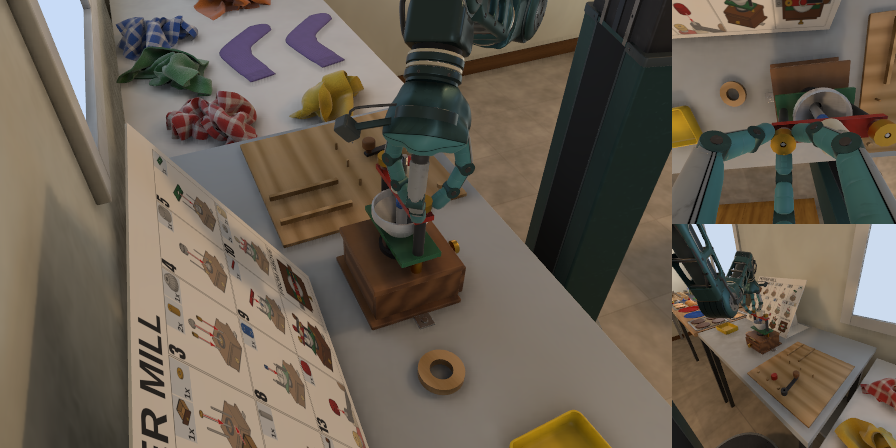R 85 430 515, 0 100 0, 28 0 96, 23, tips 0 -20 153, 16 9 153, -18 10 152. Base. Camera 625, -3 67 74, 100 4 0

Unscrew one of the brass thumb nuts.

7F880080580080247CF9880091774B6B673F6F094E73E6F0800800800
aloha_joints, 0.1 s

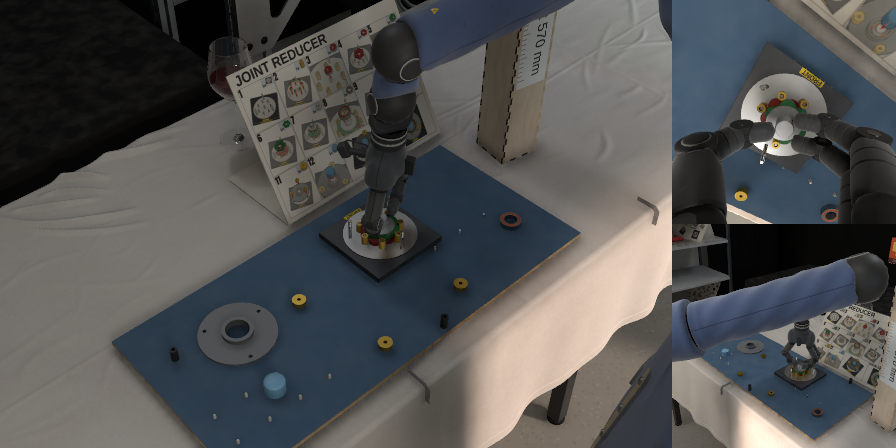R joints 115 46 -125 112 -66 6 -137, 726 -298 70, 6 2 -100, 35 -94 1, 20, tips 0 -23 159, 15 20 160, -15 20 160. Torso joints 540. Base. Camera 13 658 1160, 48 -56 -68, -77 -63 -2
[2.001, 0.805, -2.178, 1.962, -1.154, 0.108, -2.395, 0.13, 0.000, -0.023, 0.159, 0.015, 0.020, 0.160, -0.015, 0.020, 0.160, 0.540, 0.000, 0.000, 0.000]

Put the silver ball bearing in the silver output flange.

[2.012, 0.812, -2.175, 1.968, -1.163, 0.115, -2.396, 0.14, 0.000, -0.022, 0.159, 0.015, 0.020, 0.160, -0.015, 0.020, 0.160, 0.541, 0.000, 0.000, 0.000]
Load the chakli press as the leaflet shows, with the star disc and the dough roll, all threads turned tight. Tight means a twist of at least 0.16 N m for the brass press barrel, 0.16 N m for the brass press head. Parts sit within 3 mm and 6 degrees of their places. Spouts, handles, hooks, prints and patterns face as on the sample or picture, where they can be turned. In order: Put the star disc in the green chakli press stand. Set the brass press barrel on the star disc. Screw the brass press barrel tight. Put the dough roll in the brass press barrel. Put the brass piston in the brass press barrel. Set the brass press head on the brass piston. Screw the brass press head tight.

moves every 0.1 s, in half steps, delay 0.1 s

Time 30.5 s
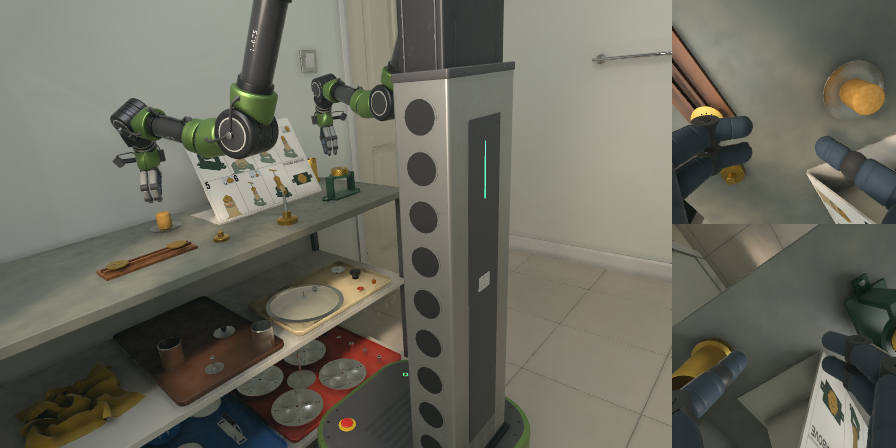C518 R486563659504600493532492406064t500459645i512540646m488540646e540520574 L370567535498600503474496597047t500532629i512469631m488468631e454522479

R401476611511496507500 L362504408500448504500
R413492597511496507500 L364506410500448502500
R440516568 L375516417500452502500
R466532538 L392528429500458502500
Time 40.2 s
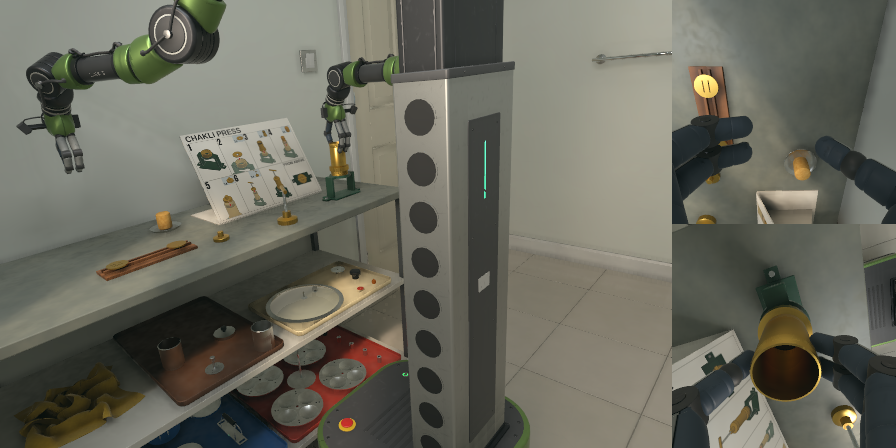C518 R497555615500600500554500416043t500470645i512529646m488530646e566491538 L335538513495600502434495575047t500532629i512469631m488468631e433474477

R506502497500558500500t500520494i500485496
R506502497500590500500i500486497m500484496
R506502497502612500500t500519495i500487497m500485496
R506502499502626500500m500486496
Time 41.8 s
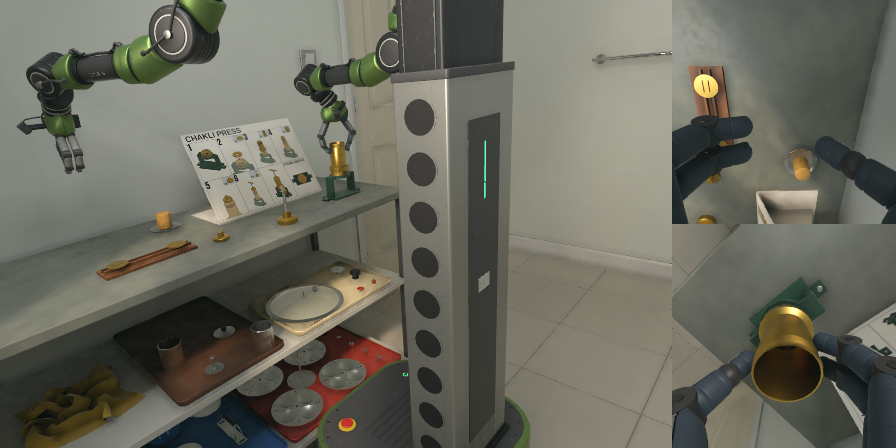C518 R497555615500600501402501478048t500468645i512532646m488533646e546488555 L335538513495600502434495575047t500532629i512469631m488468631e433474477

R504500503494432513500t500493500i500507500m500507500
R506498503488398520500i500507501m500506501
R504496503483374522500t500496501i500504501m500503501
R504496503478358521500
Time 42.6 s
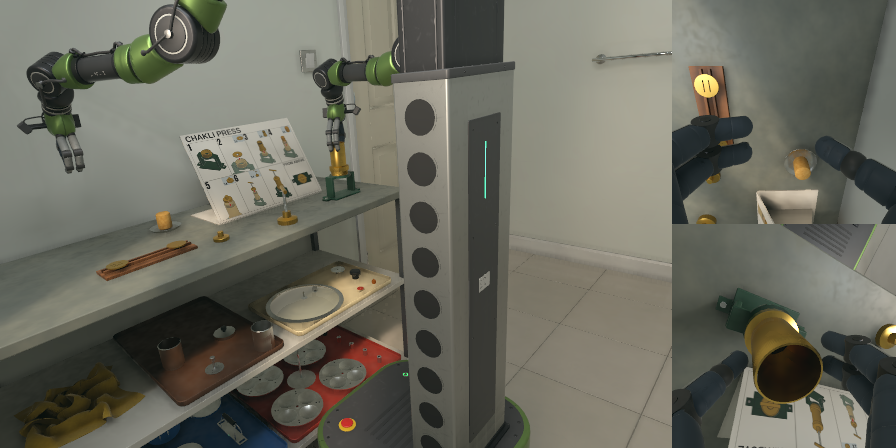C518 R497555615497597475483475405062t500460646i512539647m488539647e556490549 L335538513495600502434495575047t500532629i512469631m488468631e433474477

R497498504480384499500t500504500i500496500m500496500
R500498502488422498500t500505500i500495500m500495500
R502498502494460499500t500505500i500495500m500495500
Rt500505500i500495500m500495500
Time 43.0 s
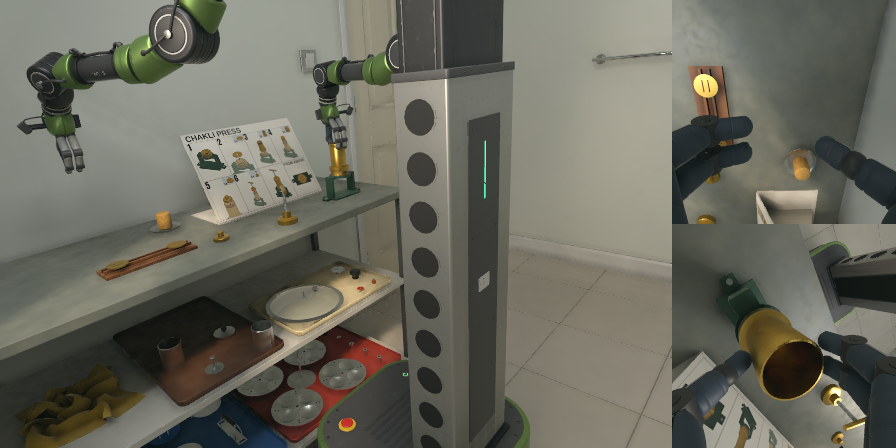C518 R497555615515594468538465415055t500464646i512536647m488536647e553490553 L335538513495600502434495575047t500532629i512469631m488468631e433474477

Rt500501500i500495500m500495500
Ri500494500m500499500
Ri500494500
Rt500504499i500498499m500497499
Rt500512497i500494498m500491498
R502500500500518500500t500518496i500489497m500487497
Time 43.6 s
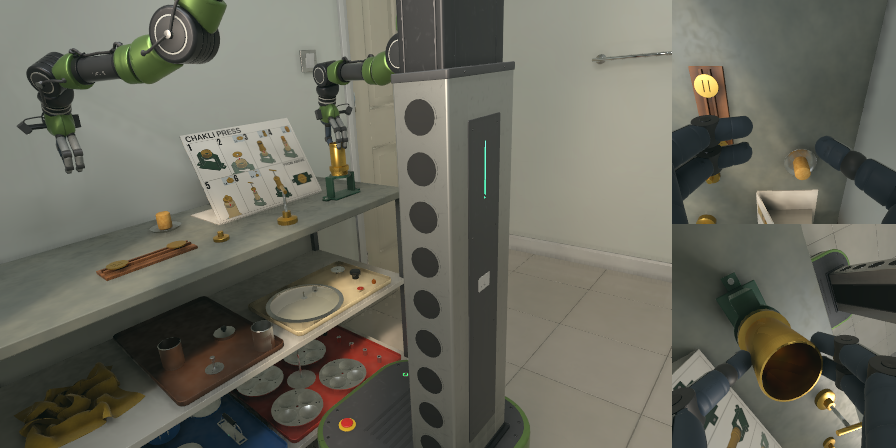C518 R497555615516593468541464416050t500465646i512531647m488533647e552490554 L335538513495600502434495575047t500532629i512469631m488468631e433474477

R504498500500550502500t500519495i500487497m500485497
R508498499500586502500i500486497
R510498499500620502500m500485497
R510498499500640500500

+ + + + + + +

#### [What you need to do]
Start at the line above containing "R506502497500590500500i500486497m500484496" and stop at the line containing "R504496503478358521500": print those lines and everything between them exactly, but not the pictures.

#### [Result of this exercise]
R506502497500590500500i500486497m500484496
R506502497502612500500t500519495i500487497m500485496
R506502499502626500500m500486496
Time 41.8 s
C518 R497555615500600501402501478048t500468645i512532646m488533646e546488555 L335538513495600502434495575047t500532629i512469631m488468631e433474477

R504500503494432513500t500493500i500507500m500507500
R506498503488398520500i500507501m500506501
R504496503483374522500t500496501i500504501m500503501
R504496503478358521500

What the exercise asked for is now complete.